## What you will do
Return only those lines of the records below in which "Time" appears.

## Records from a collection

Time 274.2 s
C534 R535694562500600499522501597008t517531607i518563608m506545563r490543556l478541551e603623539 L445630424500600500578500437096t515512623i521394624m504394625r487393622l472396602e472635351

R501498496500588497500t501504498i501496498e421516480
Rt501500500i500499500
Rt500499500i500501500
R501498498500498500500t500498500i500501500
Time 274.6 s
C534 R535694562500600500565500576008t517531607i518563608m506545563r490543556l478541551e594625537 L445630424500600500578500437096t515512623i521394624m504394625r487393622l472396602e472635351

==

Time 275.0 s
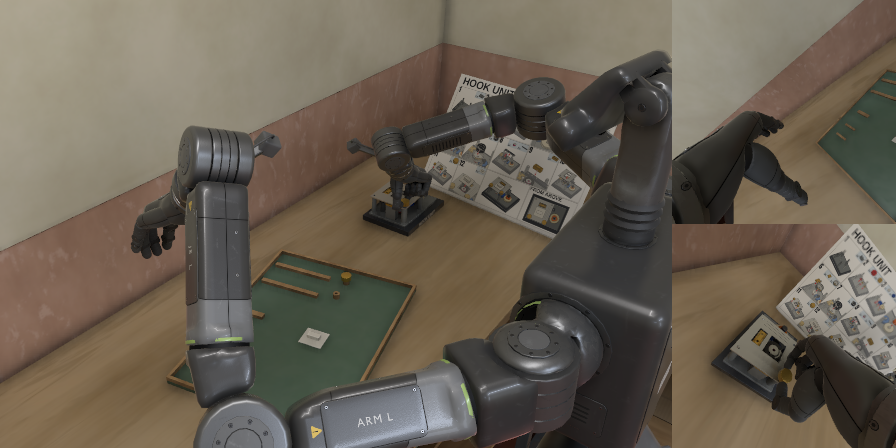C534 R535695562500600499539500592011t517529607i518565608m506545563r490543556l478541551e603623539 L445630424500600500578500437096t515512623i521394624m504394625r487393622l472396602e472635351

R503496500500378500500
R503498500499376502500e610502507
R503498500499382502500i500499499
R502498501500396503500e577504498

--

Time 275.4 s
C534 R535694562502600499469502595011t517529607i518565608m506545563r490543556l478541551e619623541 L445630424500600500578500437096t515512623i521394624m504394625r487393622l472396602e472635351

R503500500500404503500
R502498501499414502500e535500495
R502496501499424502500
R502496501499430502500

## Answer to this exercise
Time 274.2 s
Time 274.6 s
Time 275.0 s
Time 275.4 s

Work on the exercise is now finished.